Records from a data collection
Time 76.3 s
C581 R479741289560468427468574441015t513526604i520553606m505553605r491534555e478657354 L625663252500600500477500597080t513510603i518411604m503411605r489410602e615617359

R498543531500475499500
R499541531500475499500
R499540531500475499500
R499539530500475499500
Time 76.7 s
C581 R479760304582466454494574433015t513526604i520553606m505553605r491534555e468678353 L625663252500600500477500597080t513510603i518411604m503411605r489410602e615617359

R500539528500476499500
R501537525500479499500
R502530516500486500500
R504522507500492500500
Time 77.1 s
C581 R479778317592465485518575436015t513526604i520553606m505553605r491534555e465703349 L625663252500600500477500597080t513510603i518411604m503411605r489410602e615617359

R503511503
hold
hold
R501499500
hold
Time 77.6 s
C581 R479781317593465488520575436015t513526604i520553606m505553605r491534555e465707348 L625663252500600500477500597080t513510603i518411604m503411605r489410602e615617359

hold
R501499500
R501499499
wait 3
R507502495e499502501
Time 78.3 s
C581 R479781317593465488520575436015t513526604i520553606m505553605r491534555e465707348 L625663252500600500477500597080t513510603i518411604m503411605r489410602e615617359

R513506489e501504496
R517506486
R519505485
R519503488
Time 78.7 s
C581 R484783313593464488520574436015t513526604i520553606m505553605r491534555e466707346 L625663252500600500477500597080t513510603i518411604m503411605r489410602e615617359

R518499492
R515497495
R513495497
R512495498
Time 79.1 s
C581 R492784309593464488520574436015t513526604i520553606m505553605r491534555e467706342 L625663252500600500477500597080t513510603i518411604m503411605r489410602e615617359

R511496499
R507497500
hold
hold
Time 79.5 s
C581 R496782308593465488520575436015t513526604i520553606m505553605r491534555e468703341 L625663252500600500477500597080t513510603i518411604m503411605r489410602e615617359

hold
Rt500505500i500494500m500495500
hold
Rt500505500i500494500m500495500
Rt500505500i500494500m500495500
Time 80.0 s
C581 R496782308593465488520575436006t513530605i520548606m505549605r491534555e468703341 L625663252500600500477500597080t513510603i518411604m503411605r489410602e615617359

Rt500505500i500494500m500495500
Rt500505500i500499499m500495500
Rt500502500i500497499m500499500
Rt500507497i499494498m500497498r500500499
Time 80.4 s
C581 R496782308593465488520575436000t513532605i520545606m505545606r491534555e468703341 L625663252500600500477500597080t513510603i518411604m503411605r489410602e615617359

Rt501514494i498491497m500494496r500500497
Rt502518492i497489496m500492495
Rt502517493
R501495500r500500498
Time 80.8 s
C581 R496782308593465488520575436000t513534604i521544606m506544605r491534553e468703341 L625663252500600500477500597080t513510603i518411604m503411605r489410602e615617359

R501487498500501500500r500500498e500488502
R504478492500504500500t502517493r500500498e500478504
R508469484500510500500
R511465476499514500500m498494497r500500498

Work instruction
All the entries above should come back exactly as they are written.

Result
Time 76.3 s
C581 R479741289560468427468574441015t513526604i520553606m505553605r491534555e478657354 L625663252500600500477500597080t513510603i518411604m503411605r489410602e615617359

R498543531500475499500
R499541531500475499500
R499540531500475499500
R499539530500475499500
Time 76.7 s
C581 R479760304582466454494574433015t513526604i520553606m505553605r491534555e468678353 L625663252500600500477500597080t513510603i518411604m503411605r489410602e615617359

R500539528500476499500
R501537525500479499500
R502530516500486500500
R504522507500492500500
Time 77.1 s
C581 R479778317592465485518575436015t513526604i520553606m505553605r491534555e465703349 L625663252500600500477500597080t513510603i518411604m503411605r489410602e615617359

R503511503
hold
hold
R501499500
hold
Time 77.6 s
C581 R479781317593465488520575436015t513526604i520553606m505553605r491534555e465707348 L625663252500600500477500597080t513510603i518411604m503411605r489410602e615617359

hold
R501499500
R501499499
wait 3
R507502495e499502501
Time 78.3 s
C581 R479781317593465488520575436015t513526604i520553606m505553605r491534555e465707348 L625663252500600500477500597080t513510603i518411604m503411605r489410602e615617359

R513506489e501504496
R517506486
R519505485
R519503488
Time 78.7 s
C581 R484783313593464488520574436015t513526604i520553606m505553605r491534555e466707346 L625663252500600500477500597080t513510603i518411604m503411605r489410602e615617359

R518499492
R515497495
R513495497
R512495498
Time 79.1 s
C581 R492784309593464488520574436015t513526604i520553606m505553605r491534555e467706342 L625663252500600500477500597080t513510603i518411604m503411605r489410602e615617359

R511496499
R507497500
hold
hold
Time 79.5 s
C581 R496782308593465488520575436015t513526604i520553606m505553605r491534555e468703341 L625663252500600500477500597080t513510603i518411604m503411605r489410602e615617359

hold
Rt500505500i500494500m500495500
hold
Rt500505500i500494500m500495500
Rt500505500i500494500m500495500
Time 80.0 s
C581 R496782308593465488520575436006t513530605i520548606m505549605r491534555e468703341 L625663252500600500477500597080t513510603i518411604m503411605r489410602e615617359

Rt500505500i500494500m500495500
Rt500505500i500499499m500495500
Rt500502500i500497499m500499500
Rt500507497i499494498m500497498r500500499
Time 80.4 s
C581 R496782308593465488520575436000t513532605i520545606m505545606r491534555e468703341 L625663252500600500477500597080t513510603i518411604m503411605r489410602e615617359

Rt501514494i498491497m500494496r500500497
Rt502518492i497489496m500492495
Rt502517493
R501495500r500500498
Time 80.8 s
C581 R496782308593465488520575436000t513534604i521544606m506544605r491534553e468703341 L625663252500600500477500597080t513510603i518411604m503411605r489410602e615617359

R501487498500501500500r500500498e500488502
R504478492500504500500t502517493r500500498e500478504
R508469484500510500500
R511465476499514500500m498494497r500500498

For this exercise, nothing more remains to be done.